Devastating Forest Fire Season Shows Urgent Need For A Shift In Fire And Forest Management, Towards Co-Existing With Fire

by | Sep 1, 2023 | 2023, Logging & Sawmilling Journal, September/October, The Last Word

Wildfires have laid siege to British Columbia in 2023. Residents outside the province’s Lower Mainland region have endured a prolonged and surreal environment of fear and uncertainty, filled with toxic smoke and flurries of evacuation alerts and orders.

As a result, residents have prepared for the worst; many a bag of valuables and survival gear has been stashed behind the couch, ready to grab and flee at a moment’s notice.

The byproducts of a warming climate are being demonstrated through extremes, from droughts to floods. The unpredictable wildfires are tough on people, the landscape and all the natural populations it sustains.

B.C.’s forest fire statistics have been re-written on an almost daily basis during the months of spring and summer. Land lost to wildfires in 2017, 2018 and 2021 set records—but the terrible trio’s toll was eclipsed by July in 2023, the beginning of what is traditionally the start of the worst two forest fire months of the season.

BC Wildfire Service experts suspect lightning ignited the Donnie Creek blaze in May. It had consumed more than 6,000 square kilometres of forest land by July, the largest forest fire in the land. Despite ebbs and flows during the summer, the wildfire service anticipates the blaze will continue burning into the winter—and perhaps through it.

The massive fire didn’t generate many headlines in the province’s population centers. Its location is why. The initial lightning strike was deep in the forest southeast of Fort Nelson, north of Fort St. John, in the Trutch River valley in northeastern B.C. The nearest community is Prophet River, around Mile 208 on the Alaska Highway. The Donnie Creek fire hadn’t destroyed any permanent structures—there aren’t any in its path. But it obliterated all evidence of historic occupation, including grave sites. The fire has wiped out oil and gas wells, pipelines and compressor stations. And a countless volume of timber. Canfor’s Fort St. John sawmill and Louisiana-Pacific’s OSB plant have lost timber cutting rights to the Donnie Creek fire.

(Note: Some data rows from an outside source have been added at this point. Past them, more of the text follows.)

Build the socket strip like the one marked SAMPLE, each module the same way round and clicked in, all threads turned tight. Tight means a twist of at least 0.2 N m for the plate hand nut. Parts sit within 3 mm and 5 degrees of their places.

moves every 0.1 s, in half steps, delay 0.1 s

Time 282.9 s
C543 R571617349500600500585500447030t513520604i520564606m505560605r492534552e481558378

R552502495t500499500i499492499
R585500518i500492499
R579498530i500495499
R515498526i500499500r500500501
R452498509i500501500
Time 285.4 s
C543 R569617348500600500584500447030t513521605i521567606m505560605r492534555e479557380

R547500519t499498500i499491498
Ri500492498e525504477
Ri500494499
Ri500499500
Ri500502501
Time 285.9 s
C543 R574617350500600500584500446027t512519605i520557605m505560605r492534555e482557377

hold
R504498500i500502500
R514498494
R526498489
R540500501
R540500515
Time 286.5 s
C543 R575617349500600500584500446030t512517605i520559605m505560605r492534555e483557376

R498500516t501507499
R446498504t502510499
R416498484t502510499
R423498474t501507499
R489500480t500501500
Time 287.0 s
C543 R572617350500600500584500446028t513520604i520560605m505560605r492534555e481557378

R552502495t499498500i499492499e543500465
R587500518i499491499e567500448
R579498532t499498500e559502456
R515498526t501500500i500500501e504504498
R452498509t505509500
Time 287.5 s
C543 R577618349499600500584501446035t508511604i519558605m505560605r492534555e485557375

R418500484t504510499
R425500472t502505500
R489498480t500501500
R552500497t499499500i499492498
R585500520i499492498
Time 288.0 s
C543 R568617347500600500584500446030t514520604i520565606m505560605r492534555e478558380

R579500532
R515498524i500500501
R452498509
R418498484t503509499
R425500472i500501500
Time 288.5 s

The warming climate’s interconnected impacts on the forest industry are the focus of a new report. Forest Fire Management in B.C: Toward Landscape Resilience, was prepared by the B.C. Forest Practices Board (BCFPB) and it was published in June 2023. The BCFPB is the province’s independent watchdog for sound forest and range practices. The report says there’s an urgent need for a different and coordinated approach to forest fire management on B.C.’s Crown land. It points out fire can be a friend and not always the wildfire foe. Fire, when used judiciously, can help sustain a productive and healthy B.C. forest landscape as it did historically.

Living with fire was a natural part of the landscape’s rhythms before the establishment of industrial scale forest practices. The BCFPB report noted the policies that were applied in B.C. during the 20th century resulted in densely forested areas and an increase in the amounts and distribution of forest fuels. The report says an alarming 39 million hectares—or 45 per cent—of the public land base in B.C. is of high or extreme threat of wildfire. As well, fire seasons are becoming longer, the risk of ignition higher and areas are burning more severely when wildfires do occur, continues the report.

“There is an urgent need to shift forest and fire management, policies, objectives and policies toward co-existing with fire on the landscape,” says the report. “Restoring landscape resilience is required and the first step toward that is to introduce landscape fire management into the land management framework in B.C.”

The report continues: “Bold and immediate action is required by the provincial government to align policies and programs across all levels of government with a vision of landscape resilience and human co-existence with fire.”

As the steward for public lands in B.C., the provincial government is the logical leader to help protect and enhance them. But the incumbent NDP government’s land use policies recently have been mixed toward the forest sector’s concerns. The deferrals of more land for longer to any form of harvesting in “old growth” forests is an example.

The BCFPB report’s authors understand the challenges posed for having the consistent political commitment required for the recruiting and training of the people needed in a fiercely competitive labour market.

“Increasing access to formal education, training and professional development is critical to achieving the scale of landscape fire management required to improve landscape resiliency.”

The board noted the historical roles played in natural fire control by species like aspen and birch. But hardwoods are not remotely desired by forest companies geared to industrial scaled production of softwood lumber.

Despite the implementation challenges, the BCFPB report is a valuable contribution. The document’s recommendations are pertinent and timely. Suggestions for working practically with nature can help restore a badly damaged landscape diversity in B.C. That in turn will indicate paths forward for the forest industry to continue its renewal and vigour.